Augustin, qui avait vu se développer à Milan des formes de monachisme, introduisit la vie monastique dans l'Afrique romaine. L'exemple qu'il donna lui-même à Tagaste et à Hippone fut imité en de nombreux diocèses africains. Parallèlement, son influence contribua à augmenter le nombre de jeunes filles et de veuves vouées au Seigneur. C'est pour elles qu'il écrivit, en 423, la Lettre qu'on a assez improprement appelée règle de saint Augustin. Car l'évêque d'Hippone n'eut jamais l'intention de légiférer en la matière, encore moins de fonder un ordre ; il a simplement tracé une ligne de conduite générale, discrète et libérale, pouvant être suivie aussi bien par des hommes que par des femmes, et dont l'essentiel consiste dans un idéal de désappropriation. On ne peut même pas affirmer que les « monastères » africains se soient tous inspirés de la fameuse Lettre. Il n'en reste pas moins que l'autorité d'Augustin a été prépondérante sur l'orientation du monachisme africain et occidental.

La règle de saint Augustin, c'est-à-dire sa Lettre enrichie de textes augustiniens et d'autres dont il est difficile d'établir la genèse et de suivre l'histoire, fut utilisée par de nombreux auteurs de règles anciennes (de Saint-Victor, d'Arrouaise). C'est à partir du xie s. que cette règle connut une fortune nouvelle.
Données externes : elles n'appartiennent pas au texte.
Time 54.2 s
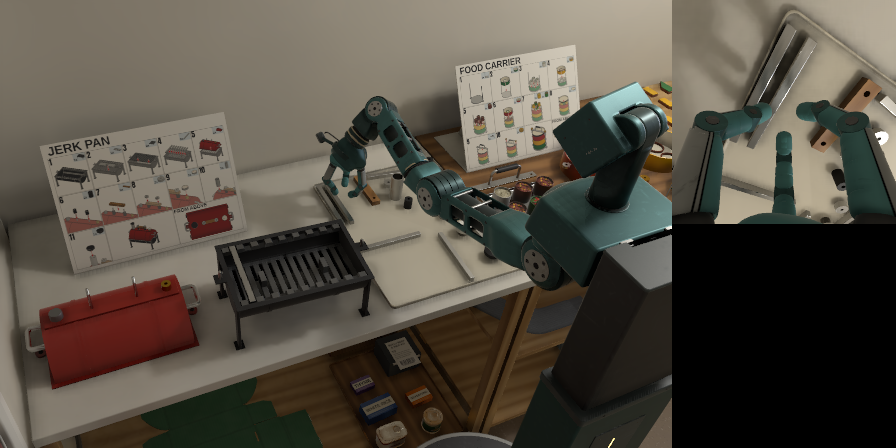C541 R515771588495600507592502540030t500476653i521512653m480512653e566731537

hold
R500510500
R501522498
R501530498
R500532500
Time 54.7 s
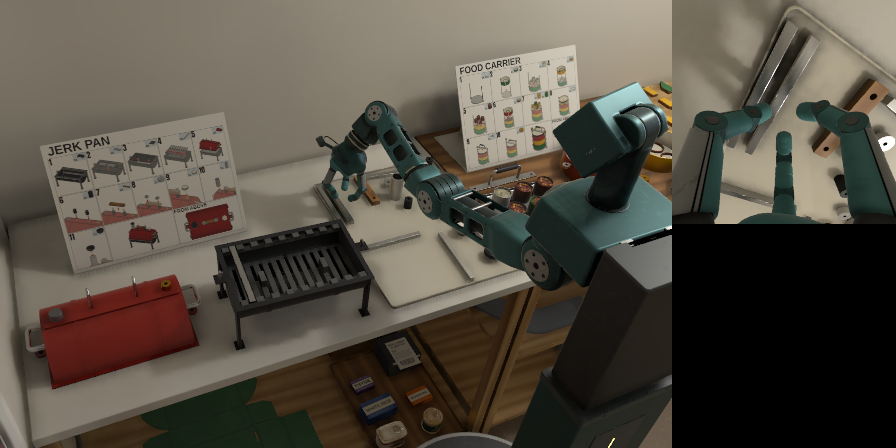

On trouva alors qu'elle s'adaptait très bien à une forme spécifique de la vie religieuse des temps féodaux : les chanoines réguliers. Parmi les communautés de chanoines subsistant actuellement, on doit citer : les chanoines réguliers de Saint-Augustin, les chanoines réguliers du Latran, les chanoines hospitaliers du Grand-Saint-Bernard, les Prémontrés. C'est à saint Augustin que saint Dominique demanda d'abord l'inspiration de sa règle, quitte à y ajouter des constitutions complémentaires importantes.

À peu près en même temps que les chanoines réguliers se multiplièrent les ermites, qui s'inspirèrent aussi de la règle augustinienne. En 1254, le pape Alexandre IV les regroupa en un seul ordre dit « ermites de Saint-Augustin », ou simplement Augustins, qui comptèrent jusqu'à 2 000 couvents au xive s. et connurent diverses réformes, notamment celle des récollets (xvie s.). En 1567, le pape Pie V les mit au nombre des ordres mendiants, à la suite des carmes : c'est à cet ordre qu'appartint Luther. Actuellement, les Augustins comptent environ 6 000 religieux répartis en trois branches : ermites de Saint-Augustin, récollets de Saint-Augustin, ermites déchaussés.

Depuis la fin du xiiie s., un grand nombre de familles religieuses ayant eu à choisir entre les quatre grandes règles approuvées ont adopté la règle de saint Augustin. Les plus importantes sont : les Trinitaires, les Mercédaires, les Servites, les Camilliens, les Hiéronymites. Parmi les congrégations récentes, il faut citer les Assomptionnistes ou Augustins de l'Assomption.

La plupart des ordres et des congrégations d'hommes se réclamant de saint Augustin ont ou ont eu leur équivalent féminin. Il existe encore plusieurs communautés de chanoinesses de Saint-Augustin, dont beaucoup ont été regroupées en une fédération (dite « de Malestroit »). Quant à l'appellation d'Augustines, elle est généralement réservée aux religieuses hospitalières, desservant les hôtels-Dieu ; il existe de nombreuses communautés diocésaines d'Augustines (une vingtaine en France).